Atomoxetine is excreted primarily as 4-hydroxyatomoxetine- O -glucuronide, mainly in the urine (greater than 80% of the dose) and to a lesser extent in the feces (less than 17% of the dose). Only a small fraction of the STRATTERA dose is excreted as unchanged atomoxetine (less than 3% of the dose), indicating extensive biotransformation.
Atomoxetine exposure (AUC) is increased, compared with normal subjects, in EM subjects with moderate (Child-Pugh Class B) (2-fold increase) and severe (Child-Pugh Class C) (4-fold increase) hepatic insufficiency.

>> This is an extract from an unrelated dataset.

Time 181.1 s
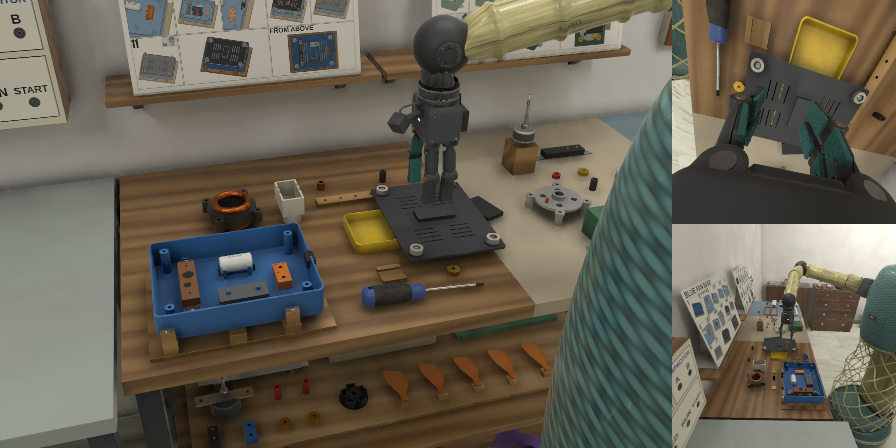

Dosage adjustment is recommended for patients with moderate or severe hepatic insufficiency (see DOSAGE AND ADMINISTRATION).
EM subjects with end stage renal disease had higher systemic exposure to atomoxetine than healthy subjects (about a 65% increase), but there was no difference when exposure was corrected for mg/kg dose. STRATTERA can therefore be administered to ADHD patients with end stage renal disease or lesser degrees of renal insufficiency using the normal dosing regimen.
The pharmacokinetics of atomoxetine have not been evaluated in the geriatric population.
The pharmacokinetics of atomoxetine in children and adolescents are similar to those in adults. The pharmacokinetics of atomoxetine have not been evaluated in children under 6 years of age.
Gender did not influence atomoxetine disposition.
Ethnic origin did not influence atomoxetine disposition (except that PMs are more common in Caucasians).
CYP2D6 activity and atomoxetine plasma concentration — Atomoxetine is primarily metabolized by the CYP2D6 pathway to 4-hydroxyatomoxetine. In EMs, inhibitors of CYP2D6 increase atomoxetine steady-state plasma concentrations to exposures similar to those observed in PMs. Dosage adjustment of STRATTERA in EMs may be necessary when coadministered with CYP2D6 inhibitors, e.g., paroxetine, fluoxetine, and quinidine (see Drug-Drug Interactions under PRECAUTIONS). In vitro studies suggest that coadministration of cytochrome P450 inhibitors to PMs will not increase the plasma concentrations of atomoxetine.
Effect of atomoxetine on P450 enzymes — Atomoxetine did not cause clinically important inhibition or induction of cytochrome P450 enzymes, including CYP1A2, CYP3A, CYP2D6, and CYP2C9.
Albuterol — Albuterol (600 mcg iv over 2 hours) induced increases in heart rate and blood pressure. These effects were potentiated by atomoxetine (60 mg BID for 5 days) and were most marked after the initial coadministration of albuterol and atomoxetine (see Drug-Drug Interactions under PRECAUTIONS).
Alcohol — Consumption of ethanol with STRATTERA did not change the intoxicating effects of ethanol.
Desipramine — Coadministration of STRATTERA (40 or 60 mg BID for 13 days) with desipramine, a model compound for CYP2D6 metabolized drugs (single dose of 50 mg), did not alter the pharmacokinetics of desipramine. No dose adjustment is recommended for drugs metabolized by CYP2D6.
Methylphenidate — Coadministration of methylphenidate with STRATTERA did not increase cardiovascular effects beyond those seen with methylphenidate alone.
Midazolam — Coadministration of STRATTERA (60 mg BID for 12 days) with midazolam, a model compound for CYP3A4 metabolized drugs (single dose of 5 mg), resulted in 15% increase in AUC of midazolam. No dose adjustment is recommended for drugs metabolized by CYP3A.
Drugs highly bound to plasma protein — In vitro drug-displacement studies were conducted with atomoxetine and other highly-bound drugs at therapeutic concentrations. Atomoxetine did not affect the binding of warfarin, acetylsalicylic acid, phenytoin, or diazepam to human albumin. Similarly, these compounds did not affect the binding of atomoxetine to human albumin.
Drugs that affect gastric pH — Drugs that elevate gastric pH (magnesium hydroxide/aluminum hydroxide, omeprazole) had no effect on STRATTERA bioavailability.